MobileNet Object Classification Model

The Mobilenet network is a lightweight deep neural network proposed by Google for mobile phones and embedded scenarios. Its main feature is to use depthwise separable convolution instead of ordinary convolution, thereby reducing the amount of calculation and improving Computational efficiency of the network. The classification accuracy of the network on the ImageNet dataset has reached 70.8%. In the case of a small loss of accuracy, the amount of calculation is greatly reduced, making it possible for the neural network model to run smoothly on ordinary single-chip computers!
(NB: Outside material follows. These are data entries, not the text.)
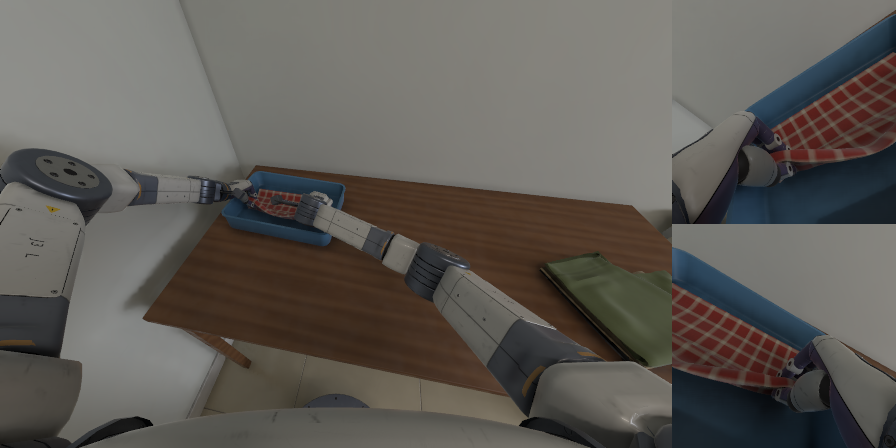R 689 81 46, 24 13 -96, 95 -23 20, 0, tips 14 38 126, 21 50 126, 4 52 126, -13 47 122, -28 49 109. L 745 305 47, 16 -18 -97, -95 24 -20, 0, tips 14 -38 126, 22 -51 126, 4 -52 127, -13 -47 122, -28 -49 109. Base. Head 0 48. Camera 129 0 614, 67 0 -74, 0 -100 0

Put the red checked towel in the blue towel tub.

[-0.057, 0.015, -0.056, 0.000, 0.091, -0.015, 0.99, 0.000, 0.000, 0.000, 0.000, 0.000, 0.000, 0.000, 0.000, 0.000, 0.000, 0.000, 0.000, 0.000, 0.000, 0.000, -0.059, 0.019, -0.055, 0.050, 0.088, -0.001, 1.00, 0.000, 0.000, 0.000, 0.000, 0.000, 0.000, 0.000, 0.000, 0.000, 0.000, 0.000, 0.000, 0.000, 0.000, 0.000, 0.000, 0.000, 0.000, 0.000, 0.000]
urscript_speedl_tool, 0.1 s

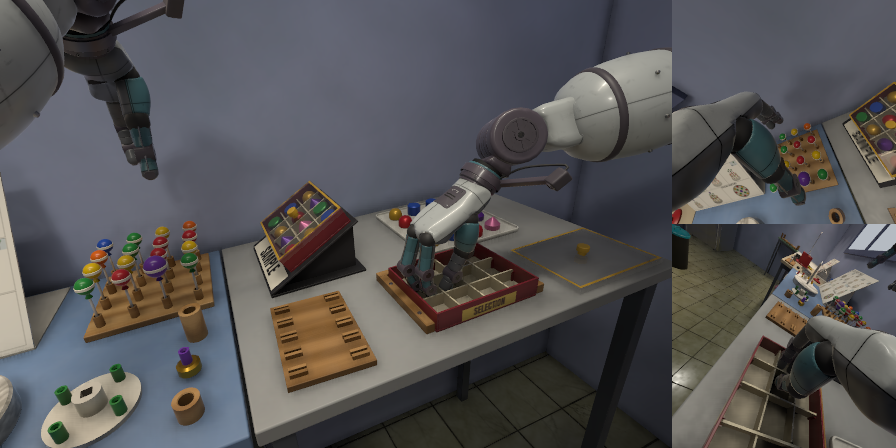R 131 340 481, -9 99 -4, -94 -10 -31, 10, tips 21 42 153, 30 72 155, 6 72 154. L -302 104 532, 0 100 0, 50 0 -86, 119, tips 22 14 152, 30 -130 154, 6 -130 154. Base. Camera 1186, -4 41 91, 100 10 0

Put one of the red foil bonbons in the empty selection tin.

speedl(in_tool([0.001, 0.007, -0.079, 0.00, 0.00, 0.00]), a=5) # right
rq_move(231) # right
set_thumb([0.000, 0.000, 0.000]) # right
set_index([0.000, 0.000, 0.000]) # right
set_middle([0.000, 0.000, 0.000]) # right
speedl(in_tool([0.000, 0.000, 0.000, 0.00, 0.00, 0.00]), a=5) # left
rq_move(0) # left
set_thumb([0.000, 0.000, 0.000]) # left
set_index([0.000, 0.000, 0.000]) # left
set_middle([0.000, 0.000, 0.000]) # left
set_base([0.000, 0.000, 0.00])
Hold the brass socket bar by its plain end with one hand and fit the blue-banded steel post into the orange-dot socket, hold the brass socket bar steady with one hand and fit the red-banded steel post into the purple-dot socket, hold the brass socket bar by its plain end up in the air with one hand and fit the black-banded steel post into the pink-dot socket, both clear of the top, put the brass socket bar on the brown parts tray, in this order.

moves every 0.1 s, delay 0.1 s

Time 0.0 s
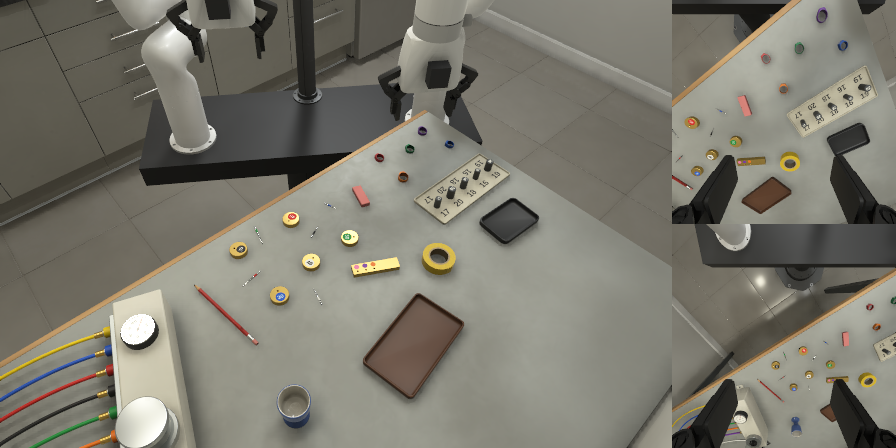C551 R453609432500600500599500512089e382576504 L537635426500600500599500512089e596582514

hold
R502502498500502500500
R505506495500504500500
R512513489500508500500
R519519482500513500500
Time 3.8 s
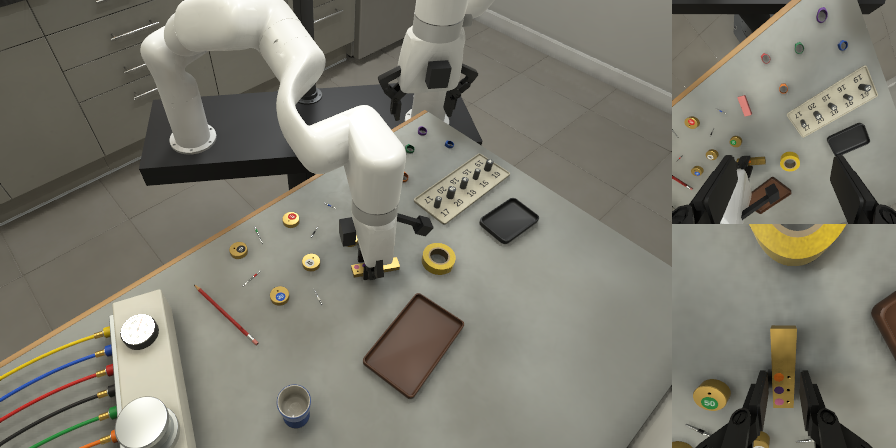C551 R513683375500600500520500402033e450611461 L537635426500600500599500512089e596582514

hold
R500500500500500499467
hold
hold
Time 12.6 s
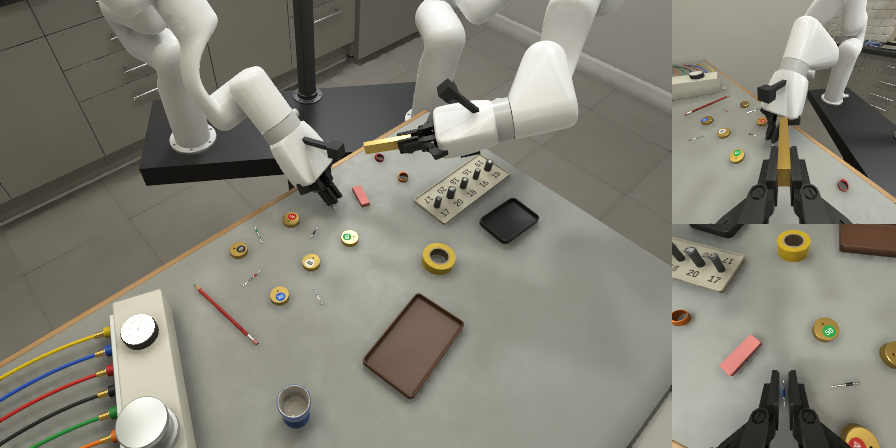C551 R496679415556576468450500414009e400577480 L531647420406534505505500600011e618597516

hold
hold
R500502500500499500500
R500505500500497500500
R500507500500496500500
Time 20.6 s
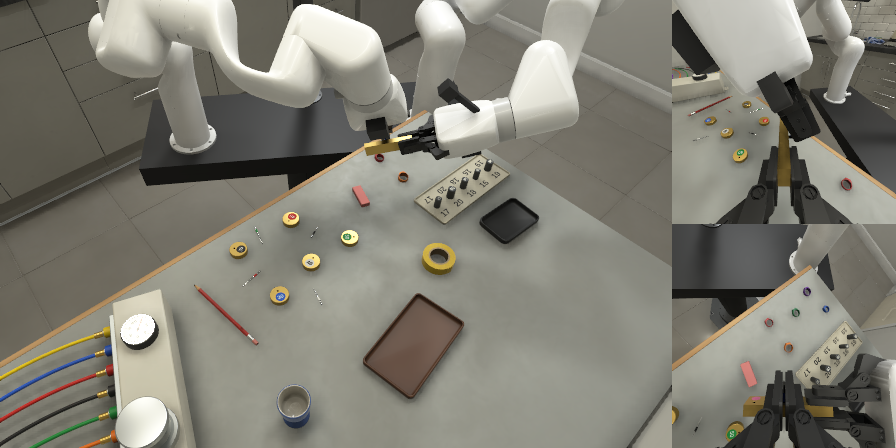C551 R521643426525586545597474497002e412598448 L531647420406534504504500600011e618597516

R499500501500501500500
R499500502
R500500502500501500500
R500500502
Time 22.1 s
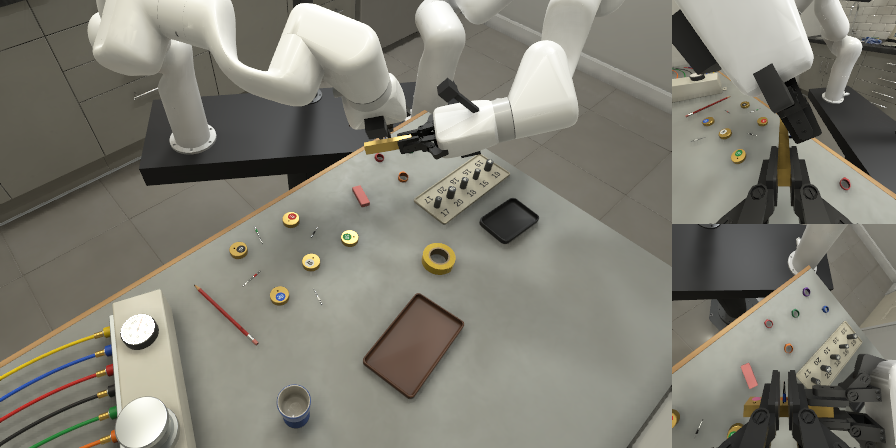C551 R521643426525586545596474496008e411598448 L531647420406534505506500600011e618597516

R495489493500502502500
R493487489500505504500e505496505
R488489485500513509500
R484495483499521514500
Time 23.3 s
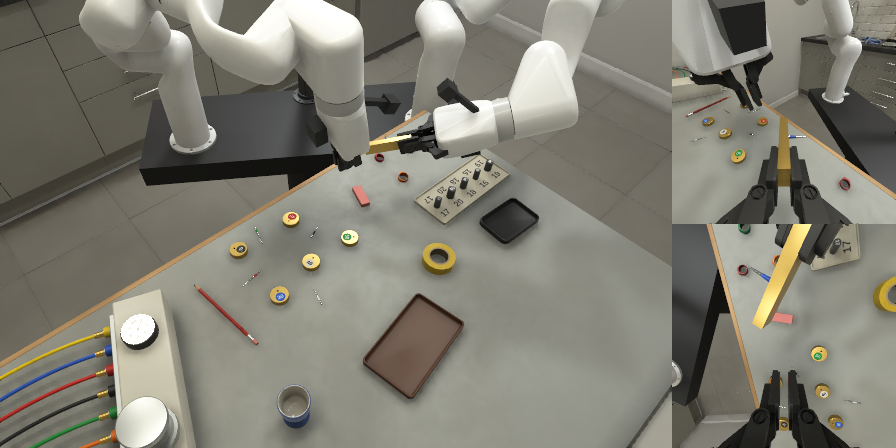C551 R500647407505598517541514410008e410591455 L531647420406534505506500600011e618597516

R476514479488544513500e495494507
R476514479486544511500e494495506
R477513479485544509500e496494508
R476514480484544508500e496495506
Input several images in order, output which category each image belongs to, and the confidence of the category.


For those who are not very interested in the detailed principles, you can simply understand:

  • Convolution calculation has the function of extracting features. For example, the result of an image after a convolution calculation will extract the outline of the image, such as the classic Sobel edge detection. The result after a convolution calculation:

It can be said that through a convolution calculation, the outline of the image is extracted, which is the feature extraction function of convolution calculation.
After multiple convolution calculations, the features of different images will be extracted. You can see this process visualized at

  • After the entire network calculation consisting of countless convolution calculations and other calculations, an image with only 1000 pixels is finally output, and different classifications of image inputs are included. Among the 1000 pixels in the output layer, the value of one of the pixels It will be larger, and the classification corresponding to this pixel is the output result of the network. For example, if a panda image is input, if the value of the 388th pixel of the output layer is large and the value is 0.8, we will recognize that this image is a panda through this network, with a confidence level of 0.8.

  • As for the Mobilenet network claiming to use depthwise separable convolution (depthwise separable convolution) to replace ordinary convolution, thereby reducing the amount of calculation and improving the computational efficiency of the network, you can understand that compared to the previous convolutional network, it is still convolution Product calculation is just different from the ordinary convolution calculation method used on images, so that the number of calculations can be reduced and the calculation efficiency of the network can be improved. For the specific method, please read the relevant articles further.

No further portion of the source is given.